95 groups ink agriculture unity statement

Published by rudy Date posted on May 29, 2021

By: Ernesto M. Ordoñez, Philippine Daily Inquirer, 29 May 2021

On May 14, a total of 95 private sector organizations held numerous consultations, then conducted a National Farmer–Fisherfolk Congress. They subsequently signed a “Unity Statement in Saving the Plunging Livelihood of Filipino Farmers and Fisherfolk and Addressing the Critical Situation of Philippine Agriculture and Food Security.”

On May 18-19, a number of these organizations participated in the government-sponsored 2021 National Food Security Summit which carried the theme “Food for Today and Beyond: Transforming Philippine Agriculture.”

When a farmer leader was asked why a separate Congress was held when there was already a planned Summit, he replied: “The Summit’s plenary speakers were mostly economists, with no farmer or fisherfolk leader speaking. We were afraid our voices would not be heard. Nevertheless, many of us participated and submitted our Congress’ recommendations for Summit consideration. Since we are the ones who produce our food, we could not afford to be ignored.”
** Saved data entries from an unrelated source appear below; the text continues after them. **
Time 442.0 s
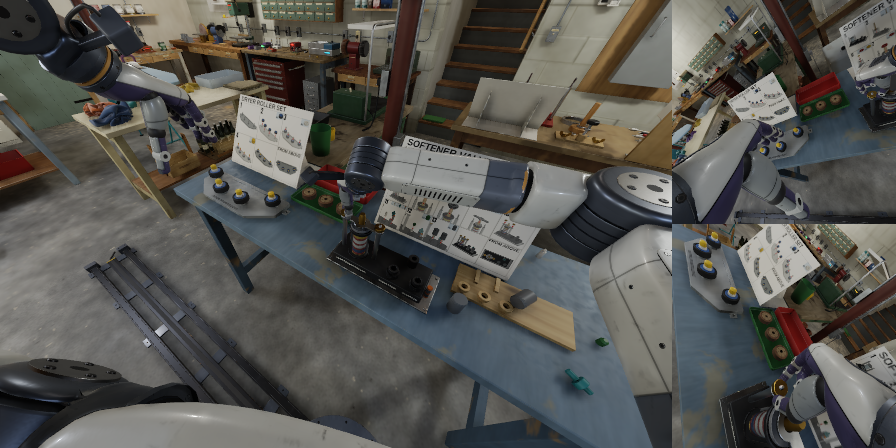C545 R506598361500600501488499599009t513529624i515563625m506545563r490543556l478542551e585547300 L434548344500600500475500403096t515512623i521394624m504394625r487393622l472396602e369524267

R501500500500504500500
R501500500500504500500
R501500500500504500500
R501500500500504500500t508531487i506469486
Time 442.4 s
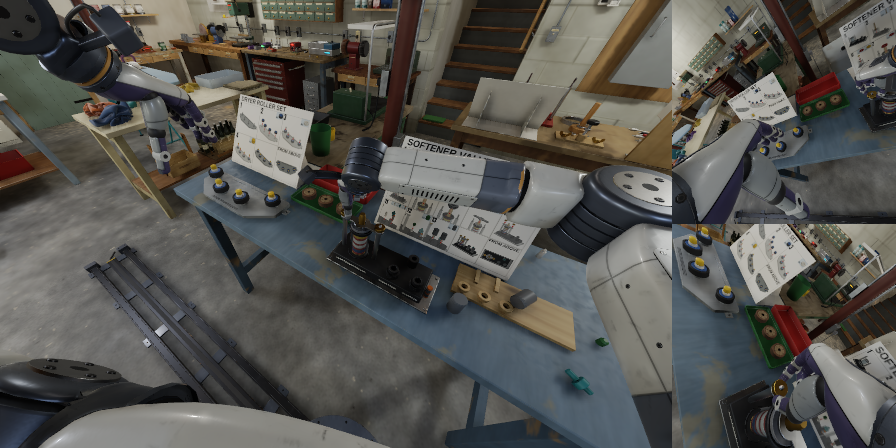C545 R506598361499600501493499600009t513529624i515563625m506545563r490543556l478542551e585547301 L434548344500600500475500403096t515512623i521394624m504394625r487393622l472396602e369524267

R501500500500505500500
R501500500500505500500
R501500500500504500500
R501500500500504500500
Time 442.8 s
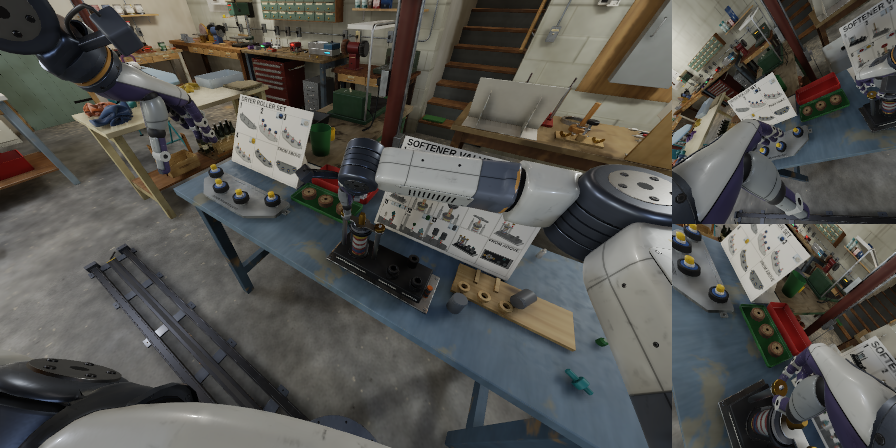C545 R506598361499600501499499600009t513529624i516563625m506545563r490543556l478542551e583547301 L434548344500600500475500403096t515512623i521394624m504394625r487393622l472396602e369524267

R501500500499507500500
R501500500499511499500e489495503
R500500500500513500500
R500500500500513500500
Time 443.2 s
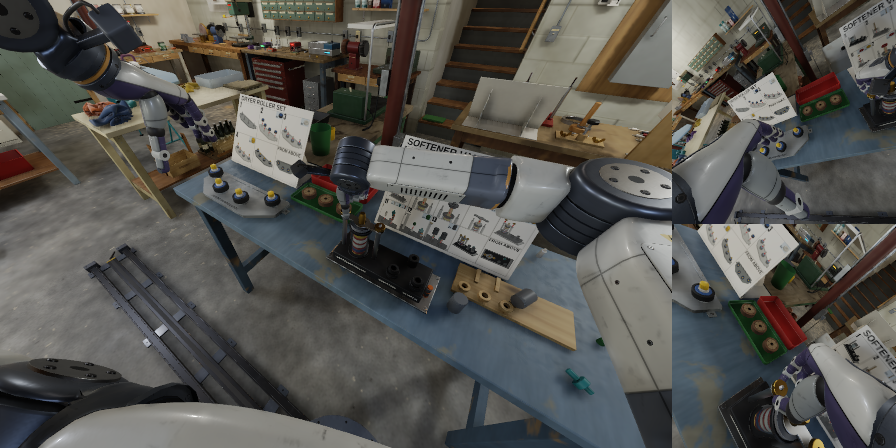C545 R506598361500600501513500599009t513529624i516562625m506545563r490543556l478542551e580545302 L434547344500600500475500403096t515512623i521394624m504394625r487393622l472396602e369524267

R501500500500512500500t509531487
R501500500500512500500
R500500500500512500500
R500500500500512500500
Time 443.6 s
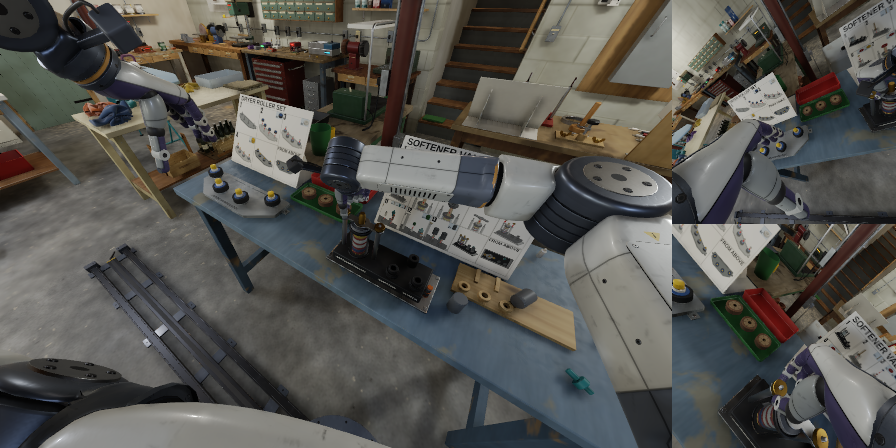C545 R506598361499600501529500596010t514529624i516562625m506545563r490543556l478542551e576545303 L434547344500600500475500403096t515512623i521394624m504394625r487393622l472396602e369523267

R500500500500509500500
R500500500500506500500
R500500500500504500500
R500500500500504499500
In this article, we will take up key points from the Farmer- Fisherfolk Congress. Next time, we will discuss the benefits of the Food Security Summit and how it addressed some of the issues raised by the Congress. The good news is the Summit synthesis delivered by Coalition for Agriculture Modernization in the Philippines chair Emil Javier offered good directions consistent with key recommendations from the Farmer-Fisherfolk Congress. Whether these directions will be Nato (No action, talk only), or result in the transformation the Summit had promised will depend on our attitude. If we are skeptical and expect nothing, both the Congress and the Summit will be failures. But if we unite, we will achieve the success our agriculture needs.

Here are important quotes from the Farmer-Fisherfolk Congress Unity statement:

Current situation: “Farmers, fisherfolk, individuals and children residing in the rural area post the highest poverty incidences. Interventions did not change the unfavorable system to farmers and fisherfolk—mostly addressing the supply in the market while poorly addressing the development of local producers.”

Production cost: “The cost of production is high because of lack of vision and programs to develop the local agriculture and fisheries sector. Agriculture products entering the Philippines competing with our local products are highly subsidized by their respective governments, virtually putting a death sentence to the local agriculture and fisheries sectors.”

Producers and consumers. “The local producers’ interests are not in conflict with the consumers’ interests, as the farmers and fishers are consumers themselves. As the producers of food, we minimally reap the fruits and benefits of our hard work. Most of the gains are captured by middlemen and importers, especially unscrupulous traders who are to a large extent responsible for the high cost of consumer goods. This is exacerbated by the failure of the government to provide the necessary post-harvest facilities.”

West Philippine Sea (WPS): “The government’s ambiguous stance on foreign incursion into the country’s exclusive economic zone in the WPS threatens the food and livelihood security of its own people and the generations to come, not to mention the potential vast resource of energy. The government should exhaust all diplomatic means to assert the country’s preeminence in its territorial waters.”

Here are five of the Congress’ recommendations: (1) Rehabilitate the agriculture sector and uphold the rights and importance of small holder producers, the farmers and fisherfolk in the country’s development; (2) Demand a review of all policies that perpetuate unfair uncompetitive trade and hold accountable those officials responsible for pushing instances of irresponsible import liberalization; (3) Provide a Department of Agriculture that promotes relevant, appropriate, beneficial and inclusive policy for the sector, starting with the right data and credible data-gathering methodologies; (4) In preparation for the Mandanas ruling, ensure that the local governments have the support and capacity to come up with comprehensive and strategic agriculture and fisheries plans, and implement programs judiciously and effectively; and (5) Promote and institutionalize effective and robust civil society, farmers and fisherfolk, women, youth, indigenous peoples and elderly participation in governance, including local agriculture planning and program implementation.

Many of these issues were addressed at the Food Security Summit. But will transformation truly take place?